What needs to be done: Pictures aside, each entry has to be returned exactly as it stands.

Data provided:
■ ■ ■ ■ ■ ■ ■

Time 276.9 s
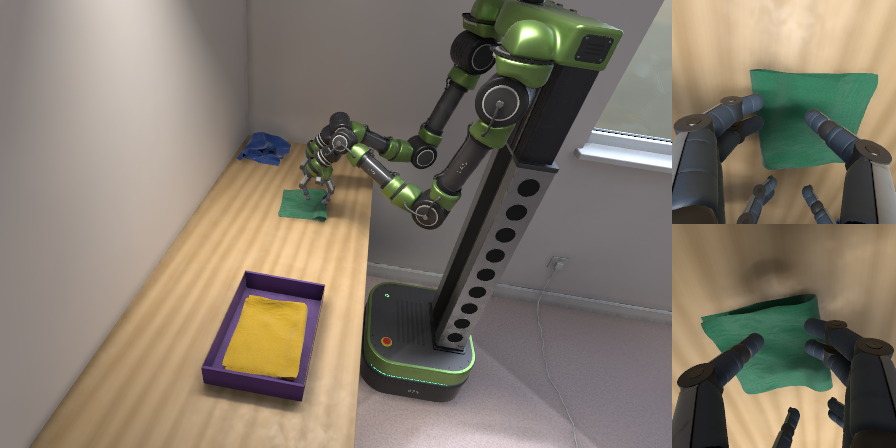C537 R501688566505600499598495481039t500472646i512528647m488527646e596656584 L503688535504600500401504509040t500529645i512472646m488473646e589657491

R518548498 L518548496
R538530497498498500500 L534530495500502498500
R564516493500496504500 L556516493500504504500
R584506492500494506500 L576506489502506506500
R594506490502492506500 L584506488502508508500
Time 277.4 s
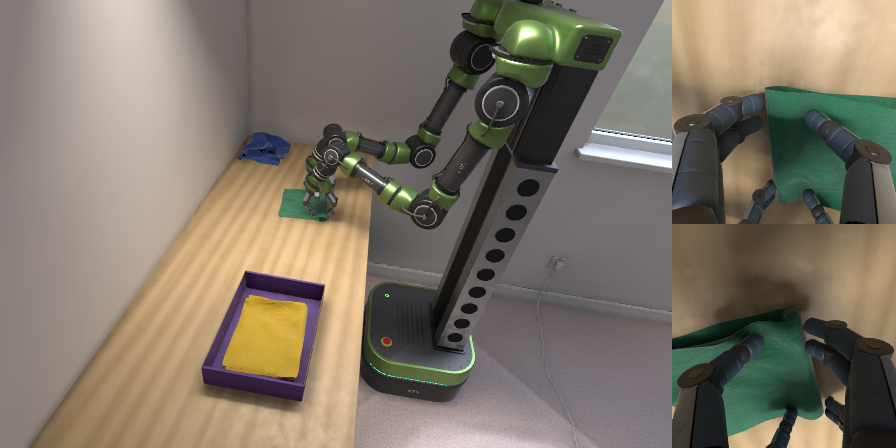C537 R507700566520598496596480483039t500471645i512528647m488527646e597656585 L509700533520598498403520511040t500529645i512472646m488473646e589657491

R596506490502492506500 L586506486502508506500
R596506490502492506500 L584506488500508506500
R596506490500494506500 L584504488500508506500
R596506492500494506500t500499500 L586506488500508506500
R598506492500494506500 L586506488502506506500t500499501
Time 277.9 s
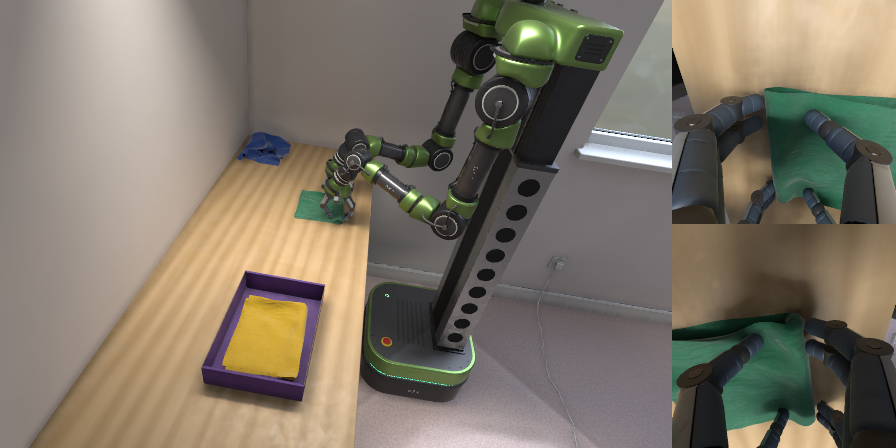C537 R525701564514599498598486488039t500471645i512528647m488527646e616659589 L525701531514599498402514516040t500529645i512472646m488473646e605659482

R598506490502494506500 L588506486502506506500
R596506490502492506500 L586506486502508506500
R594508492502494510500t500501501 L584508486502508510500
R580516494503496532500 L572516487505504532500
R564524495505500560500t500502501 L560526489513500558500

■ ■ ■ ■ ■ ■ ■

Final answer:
Time 276.9 s
C537 R501688566505600499598495481039t500472646i512528647m488527646e596656584 L503688535504600500401504509040t500529645i512472646m488473646e589657491

R518548498 L518548496
R538530497498498500500 L534530495500502498500
R564516493500496504500 L556516493500504504500
R584506492500494506500 L576506489502506506500
R594506490502492506500 L584506488502508508500
Time 277.4 s
C537 R507700566520598496596480483039t500471645i512528647m488527646e597656585 L509700533520598498403520511040t500529645i512472646m488473646e589657491

R596506490502492506500 L586506486502508506500
R596506490502492506500 L584506488500508506500
R596506490500494506500 L584504488500508506500
R596506492500494506500t500499500 L586506488500508506500
R598506492500494506500 L586506488502506506500t500499501
Time 277.9 s
C537 R525701564514599498598486488039t500471645i512528647m488527646e616659589 L525701531514599498402514516040t500529645i512472646m488473646e605659482

R598506490502494506500 L588506486502506506500
R596506490502492506500 L586506486502508506500
R594508492502494510500t500501501 L584508486502508510500
R580516494503496532500 L572516487505504532500
R564524495505500560500t500502501 L560526489513500558500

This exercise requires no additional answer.